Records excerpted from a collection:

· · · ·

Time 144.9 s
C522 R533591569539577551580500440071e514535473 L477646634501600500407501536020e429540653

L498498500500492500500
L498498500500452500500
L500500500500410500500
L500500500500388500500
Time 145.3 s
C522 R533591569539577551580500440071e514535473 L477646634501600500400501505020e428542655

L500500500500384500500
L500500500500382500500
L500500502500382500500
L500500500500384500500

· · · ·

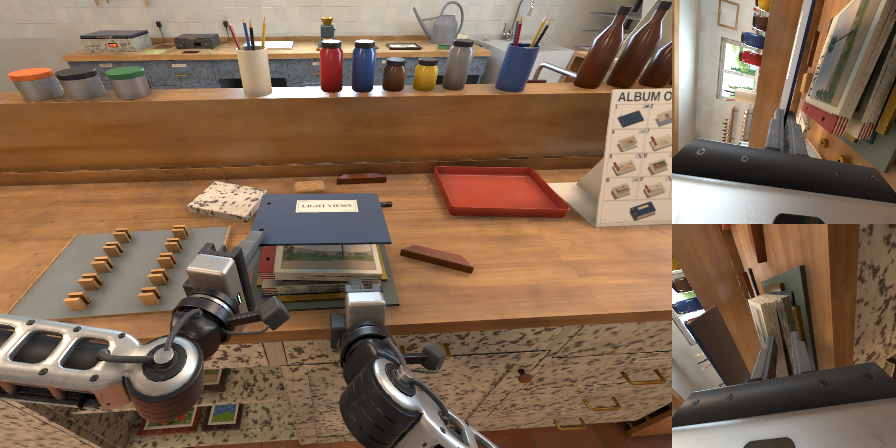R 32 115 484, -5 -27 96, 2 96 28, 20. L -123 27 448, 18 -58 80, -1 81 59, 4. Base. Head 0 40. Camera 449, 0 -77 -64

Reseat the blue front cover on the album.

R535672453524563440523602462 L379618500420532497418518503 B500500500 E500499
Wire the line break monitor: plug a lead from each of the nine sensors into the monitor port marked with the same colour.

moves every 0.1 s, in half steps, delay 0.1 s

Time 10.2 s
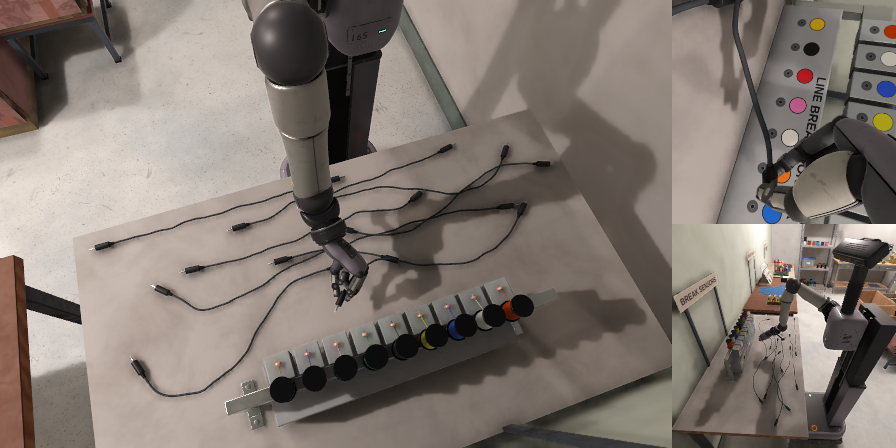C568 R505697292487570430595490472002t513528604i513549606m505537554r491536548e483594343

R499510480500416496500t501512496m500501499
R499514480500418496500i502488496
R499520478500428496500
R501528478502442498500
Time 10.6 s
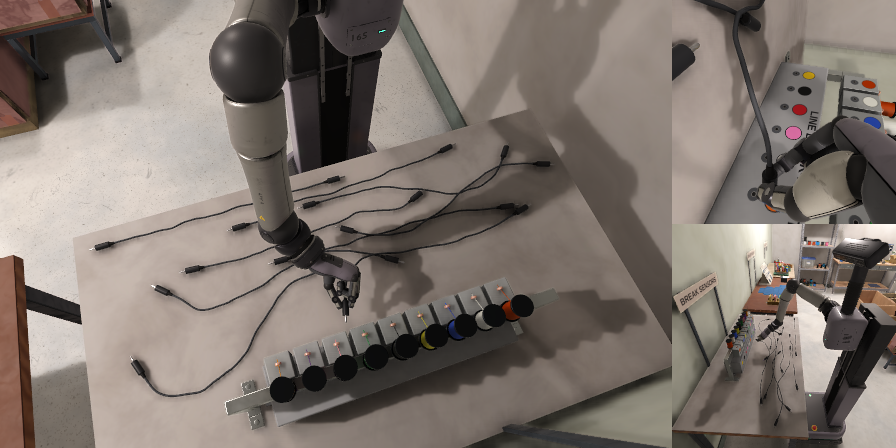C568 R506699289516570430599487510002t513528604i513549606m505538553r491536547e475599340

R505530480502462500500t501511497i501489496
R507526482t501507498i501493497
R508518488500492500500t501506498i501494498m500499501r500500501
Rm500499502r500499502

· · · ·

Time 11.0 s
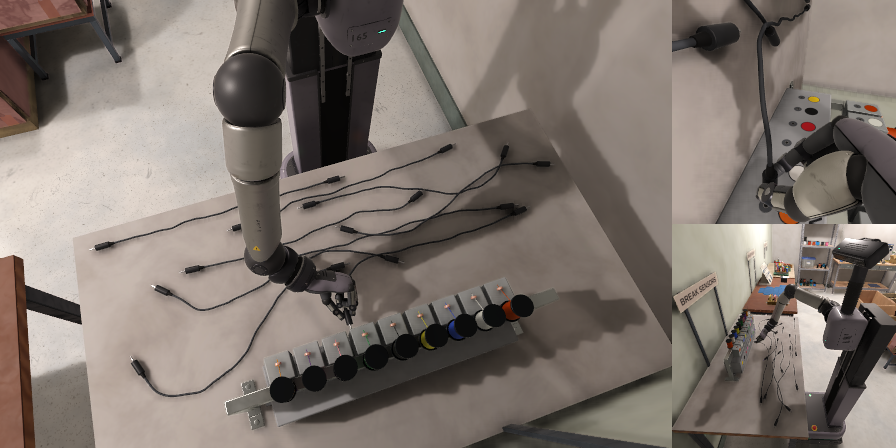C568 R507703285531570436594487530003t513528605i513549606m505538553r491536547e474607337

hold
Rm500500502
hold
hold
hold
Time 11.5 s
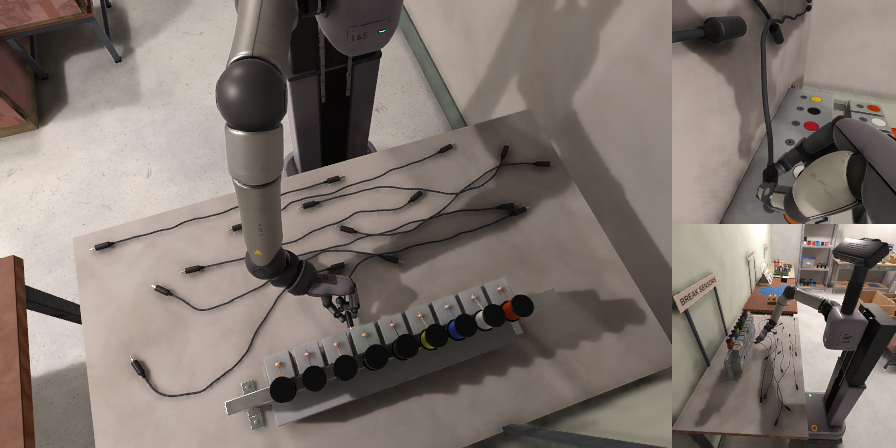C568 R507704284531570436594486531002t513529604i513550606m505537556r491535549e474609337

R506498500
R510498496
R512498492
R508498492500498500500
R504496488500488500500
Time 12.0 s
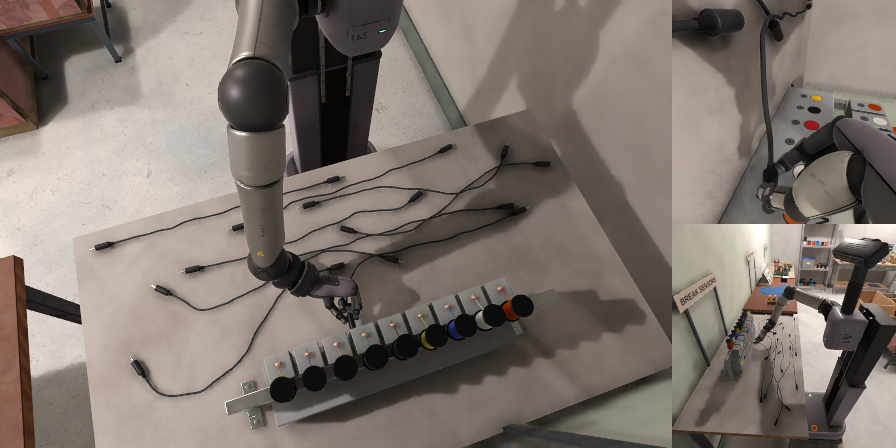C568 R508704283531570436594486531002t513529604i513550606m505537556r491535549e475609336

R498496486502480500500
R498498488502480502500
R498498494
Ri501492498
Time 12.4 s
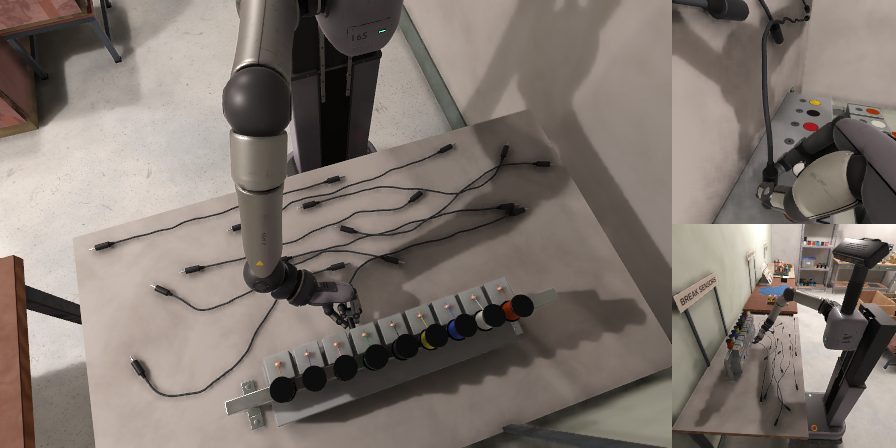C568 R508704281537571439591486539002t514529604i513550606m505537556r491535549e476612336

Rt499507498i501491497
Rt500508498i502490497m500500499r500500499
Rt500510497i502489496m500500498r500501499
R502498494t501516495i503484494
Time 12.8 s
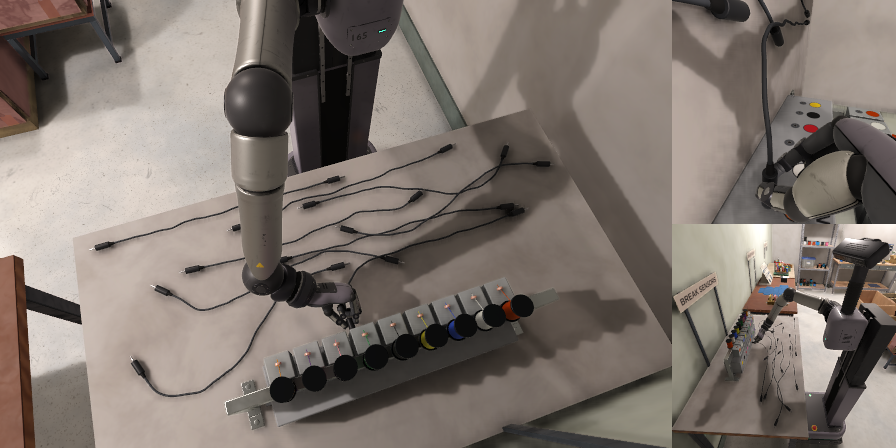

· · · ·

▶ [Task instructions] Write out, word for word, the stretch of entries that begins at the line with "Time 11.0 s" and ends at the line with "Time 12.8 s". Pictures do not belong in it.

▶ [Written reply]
Time 11.0 s
C568 R507703285531570436594487530003t513528605i513549606m505538553r491536547e474607337

hold
Rm500500502
hold
hold
hold
Time 11.5 s
C568 R507704284531570436594486531002t513529604i513550606m505537556r491535549e474609337

R506498500
R510498496
R512498492
R508498492500498500500
R504496488500488500500
Time 12.0 s
C568 R508704283531570436594486531002t513529604i513550606m505537556r491535549e475609336

R498496486502480500500
R498498488502480502500
R498498494
Ri501492498
Time 12.4 s
C568 R508704281537571439591486539002t514529604i513550606m505537556r491535549e476612336

Rt499507498i501491497
Rt500508498i502490497m500500499r500500499
Rt500510497i502489496m500500498r500501499
R502498494t501516495i503484494
Time 12.8 s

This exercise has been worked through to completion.